The fix is to use os.Stat instead of os.Lstat since os.Stat follows the linked path.
Fixes Issue #31816
Signed-off-by: Douglas Curtis dougcurtis1@gmail.com
- What I did
pkg/archive/copy.go:: CopyInfoDestinationPath was using os.Lstat to determine whether or not the destination parent folder is a directory or not. After some experimentation with the ‘os’ package I found that FileInfo.IsDir() returns false for a symlinked directory.

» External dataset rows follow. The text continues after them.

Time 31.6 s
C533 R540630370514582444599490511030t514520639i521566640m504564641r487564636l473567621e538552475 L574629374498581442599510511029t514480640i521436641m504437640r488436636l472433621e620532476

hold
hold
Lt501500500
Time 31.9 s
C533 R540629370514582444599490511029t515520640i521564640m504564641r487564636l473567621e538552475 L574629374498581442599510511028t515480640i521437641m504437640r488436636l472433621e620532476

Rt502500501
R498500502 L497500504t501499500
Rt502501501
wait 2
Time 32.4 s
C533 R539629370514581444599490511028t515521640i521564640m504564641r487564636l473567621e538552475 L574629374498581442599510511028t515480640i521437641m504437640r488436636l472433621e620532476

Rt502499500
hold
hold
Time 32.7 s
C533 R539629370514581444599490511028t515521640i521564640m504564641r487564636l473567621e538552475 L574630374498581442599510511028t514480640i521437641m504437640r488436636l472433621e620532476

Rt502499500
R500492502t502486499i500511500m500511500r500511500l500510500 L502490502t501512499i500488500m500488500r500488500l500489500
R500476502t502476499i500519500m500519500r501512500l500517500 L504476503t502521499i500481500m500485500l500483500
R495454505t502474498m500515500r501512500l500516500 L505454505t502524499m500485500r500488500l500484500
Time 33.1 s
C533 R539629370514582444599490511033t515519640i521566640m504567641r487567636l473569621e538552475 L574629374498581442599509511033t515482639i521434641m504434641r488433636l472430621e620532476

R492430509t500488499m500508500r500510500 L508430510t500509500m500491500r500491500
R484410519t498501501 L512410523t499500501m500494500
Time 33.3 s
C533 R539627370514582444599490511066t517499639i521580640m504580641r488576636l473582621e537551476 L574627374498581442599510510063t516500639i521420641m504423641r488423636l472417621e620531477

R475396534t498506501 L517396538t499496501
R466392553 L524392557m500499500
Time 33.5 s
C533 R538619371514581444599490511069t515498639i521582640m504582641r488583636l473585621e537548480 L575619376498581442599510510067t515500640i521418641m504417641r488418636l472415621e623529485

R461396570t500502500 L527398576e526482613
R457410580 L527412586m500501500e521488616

I changed os.Lstat to os.Stat in CopyInfoDestinationPath.
- How I did it
Code inspection led me to the CopyInfoDestinationPath. Once I noticed that os.Lstat was being used to determine directory status I performed some local experiments and found that IsDir() does not report symlinked directories as true.
- How to verify it
After manually reproducing the steps provided I found a test gap in TestCpFromSymlinkDestination that missed the case of a new target file name to a symlinked directory. Adding the test case reproduced the failure in the automated testing environment.
After fixing the issue the test case passed as expected.
Manual functional test:
Results: issue-31816-ut.txt
- Description for the changelog
Added isDirectory method to detect symlink directories in CopyInfoDestinationPath to enable copying to a new target file name located in a symlinked host directory.